Clockwork Variational Autoencoders (2102.09532v2)

Abstract: Deep learning has enabled algorithms to generate realistic images. However, accurately predicting long video sequences requires understanding long-term dependencies and remains an open challenge. While existing video prediction models succeed at generating sharp images, they tend to fail at accurately predicting far into the future. We introduce the Clockwork VAE (CW-VAE), a video prediction model that leverages a hierarchy of latent sequences, where higher levels tick at slower intervals. We demonstrate the benefits of both hierarchical latents and temporal abstraction on 4 diverse video prediction datasets with sequences of up to 1000 frames, where CW-VAE outperforms top video prediction models. Additionally, we propose a Minecraft benchmark for long-term video prediction. We conduct several experiments to gain insights into CW-VAE and confirm that slower levels learn to represent objects that change more slowly in the video, and faster levels learn to represent faster objects.
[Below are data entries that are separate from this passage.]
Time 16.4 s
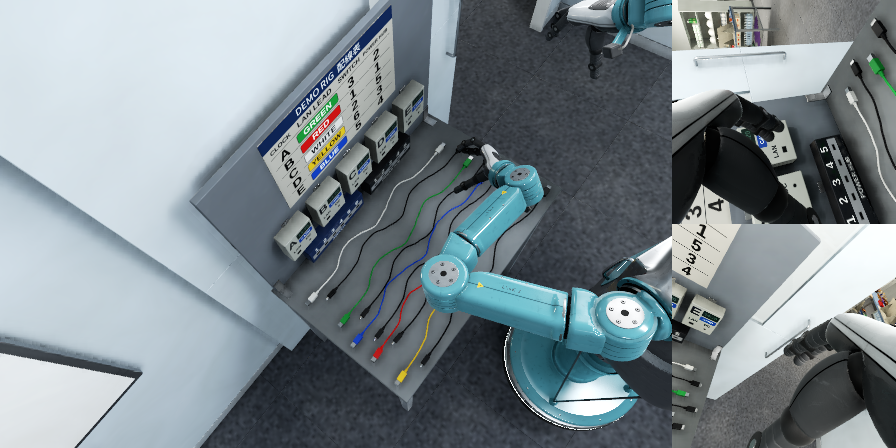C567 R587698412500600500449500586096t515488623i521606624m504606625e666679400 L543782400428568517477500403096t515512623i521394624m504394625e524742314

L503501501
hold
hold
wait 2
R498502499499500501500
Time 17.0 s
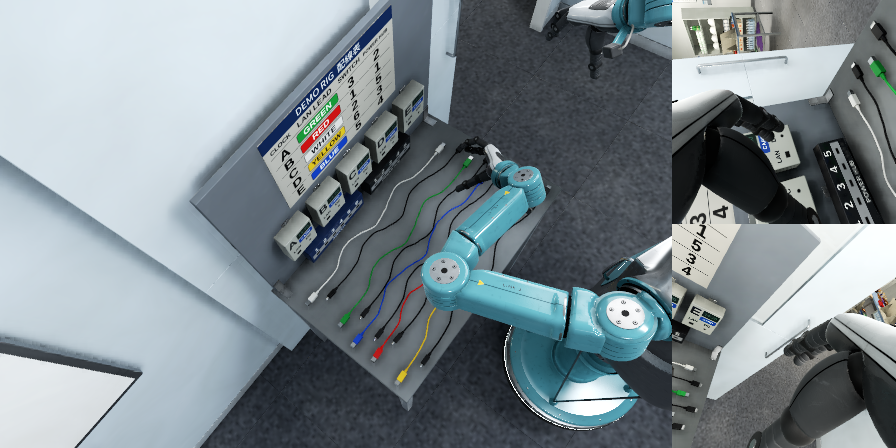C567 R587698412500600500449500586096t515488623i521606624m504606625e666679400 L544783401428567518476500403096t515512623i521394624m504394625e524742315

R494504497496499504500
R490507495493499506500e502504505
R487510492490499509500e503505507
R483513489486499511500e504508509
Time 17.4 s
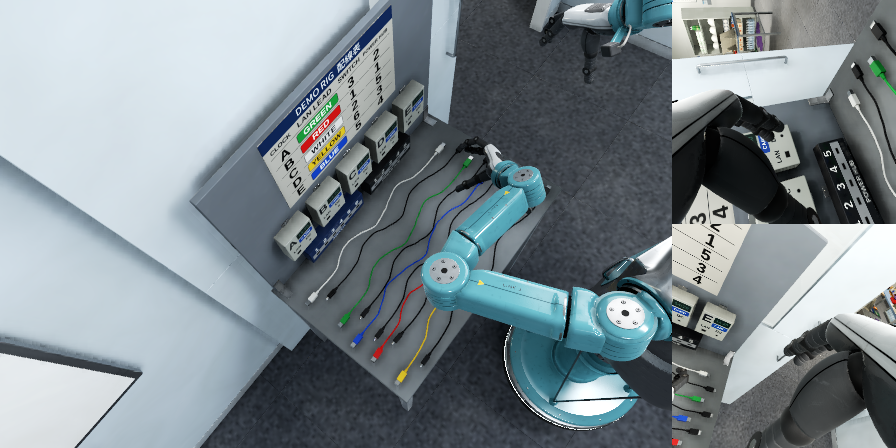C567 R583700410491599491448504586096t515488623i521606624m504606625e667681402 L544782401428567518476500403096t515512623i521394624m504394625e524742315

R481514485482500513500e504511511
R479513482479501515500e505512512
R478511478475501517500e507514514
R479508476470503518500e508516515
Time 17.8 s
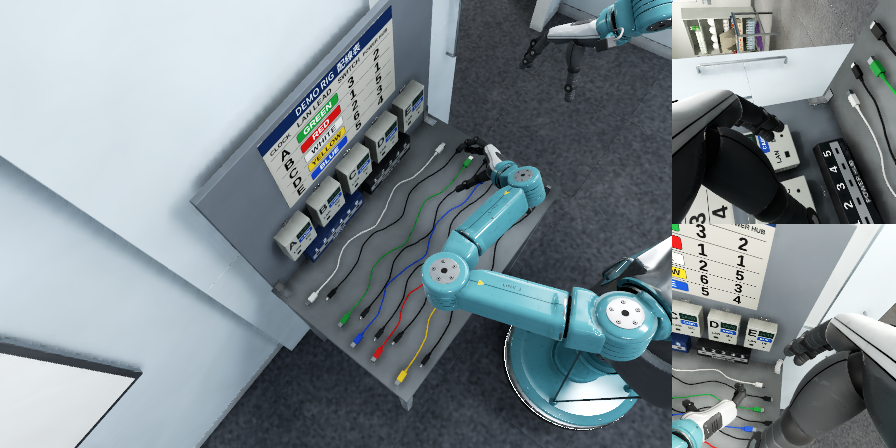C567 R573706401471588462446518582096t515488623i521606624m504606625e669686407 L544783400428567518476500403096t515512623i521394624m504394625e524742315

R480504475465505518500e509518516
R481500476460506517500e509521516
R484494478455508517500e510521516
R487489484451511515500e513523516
• The paper introduces a hierarchical latent dynamics model, Clockwork VAE, which efficiently captures both long-term and short-term dependencies in video sequences.
• It leverages multi-scale temporal abstractions using distinct 'clock speeds' to achieve robust predictions over sequences of up to 500 frames, outperforming models like SVG-LP and RSSM.
• The model adaptively distributes information across its latent hierarchy, demonstrating superior empirical performance on metrics such as SSIM, PSNR, and FVD.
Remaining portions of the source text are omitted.